Like many victims of trafficking in Cambodia, Sophorn was afraid that if she didn’t pay her debt, it would, according to her Buddhist faith, result in misfortune. “She could have bad karma,” says Freed, “because if you owe a debt to somebody, and you don’t pay them, this is what can happen in the Buddhist faith.”

It’s an aspect of the faith that traffickers readily exploit. “[They] are so smart and clever,” says Freed. “The layers of deceit and manipulation run deep.”

Sophorn languished for months at the brothel, where she was repeatedly raped. She was eventually able to contact a family member and raise the $100 she owed to buy back her freedom from the clutches of the traffickers.

But her problems weren’t over. Subsequently, while she was at Rapha House, Sophorn discovered that she was more than two months pregnant. She ended up having the child—a girl named Sarah Rose—who was subsequently placed under the care of a local children’s home run by Christian missionaries.

Freed describes Sophorn as a “firecracker” full of emotions. A gifted artist who designs exquisite jewelry, she is brimming with “personality, personality, personality,” says Freed.

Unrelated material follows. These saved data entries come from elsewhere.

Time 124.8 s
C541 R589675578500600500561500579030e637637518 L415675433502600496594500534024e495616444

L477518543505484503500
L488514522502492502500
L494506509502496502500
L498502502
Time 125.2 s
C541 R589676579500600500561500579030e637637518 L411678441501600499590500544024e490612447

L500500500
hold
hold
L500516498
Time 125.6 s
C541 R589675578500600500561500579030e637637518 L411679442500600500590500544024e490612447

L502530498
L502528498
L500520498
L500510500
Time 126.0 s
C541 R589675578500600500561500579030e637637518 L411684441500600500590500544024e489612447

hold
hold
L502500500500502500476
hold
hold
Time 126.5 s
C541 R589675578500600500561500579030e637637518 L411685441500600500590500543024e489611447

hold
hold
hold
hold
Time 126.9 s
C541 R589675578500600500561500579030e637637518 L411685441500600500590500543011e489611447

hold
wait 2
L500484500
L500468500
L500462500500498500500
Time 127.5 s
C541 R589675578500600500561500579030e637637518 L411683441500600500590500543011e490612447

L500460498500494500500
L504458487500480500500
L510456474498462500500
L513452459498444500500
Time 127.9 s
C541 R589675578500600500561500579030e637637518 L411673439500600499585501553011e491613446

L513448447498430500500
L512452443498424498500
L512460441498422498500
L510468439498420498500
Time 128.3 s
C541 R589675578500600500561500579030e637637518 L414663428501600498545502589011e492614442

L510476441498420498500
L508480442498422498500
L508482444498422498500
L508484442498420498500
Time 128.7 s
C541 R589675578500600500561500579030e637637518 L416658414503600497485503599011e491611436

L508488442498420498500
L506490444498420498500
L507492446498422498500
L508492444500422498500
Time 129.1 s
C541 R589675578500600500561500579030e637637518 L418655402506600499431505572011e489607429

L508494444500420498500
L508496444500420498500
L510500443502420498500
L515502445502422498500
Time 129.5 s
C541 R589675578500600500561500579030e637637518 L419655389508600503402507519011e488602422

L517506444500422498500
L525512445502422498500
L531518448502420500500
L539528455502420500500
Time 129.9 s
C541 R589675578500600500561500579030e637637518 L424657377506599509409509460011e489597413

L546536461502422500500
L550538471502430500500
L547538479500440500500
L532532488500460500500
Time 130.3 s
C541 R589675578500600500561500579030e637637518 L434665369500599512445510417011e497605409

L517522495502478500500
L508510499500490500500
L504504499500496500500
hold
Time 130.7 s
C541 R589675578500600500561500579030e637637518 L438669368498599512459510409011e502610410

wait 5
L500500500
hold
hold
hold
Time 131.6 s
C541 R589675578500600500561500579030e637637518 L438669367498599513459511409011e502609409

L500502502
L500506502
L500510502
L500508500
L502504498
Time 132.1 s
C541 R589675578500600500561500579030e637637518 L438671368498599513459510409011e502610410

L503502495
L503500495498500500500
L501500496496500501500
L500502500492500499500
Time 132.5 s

When she sees other countries more modern than Cambodia, says Sophorn, she longs to “be like them.” But, she says, “that’s impossible. I was born into a poor family. In Cambodia, we have a lot of people who look down on each other. And especially the trafficked children. They don’t understand about the children.”

“If Sophorn can overcome the humps and difficulties she’s facing right now in her healing, she’s going to be a strong, successful, independent woman,” says Freed.

Otherwise, Sophorn will likely end up in the same shoes worn by Jonti, a young girl who came to Rapha House but chose to return to prostitution.

“In this kind of work, we do have failure, and some of the girls don’t make it,” explains Freed, who tried unsuccessfully to persuade Jonti to come back. The last time Freed saw Jonti, she had sores all over her body. “I pleaded with her to leave that life,” says Freed. “She was dead at 17.”

Overcoming the demons from their past is always a challenge for victims. In fact, many of them are no different than Sophany, another trafficked girl whom Freed describes as exceptionally hardworking and devoted to a simple life.

“Really, she just longs for her family and for home,” says Freed, “and that can be a really difficult thing to find in Cambodia.”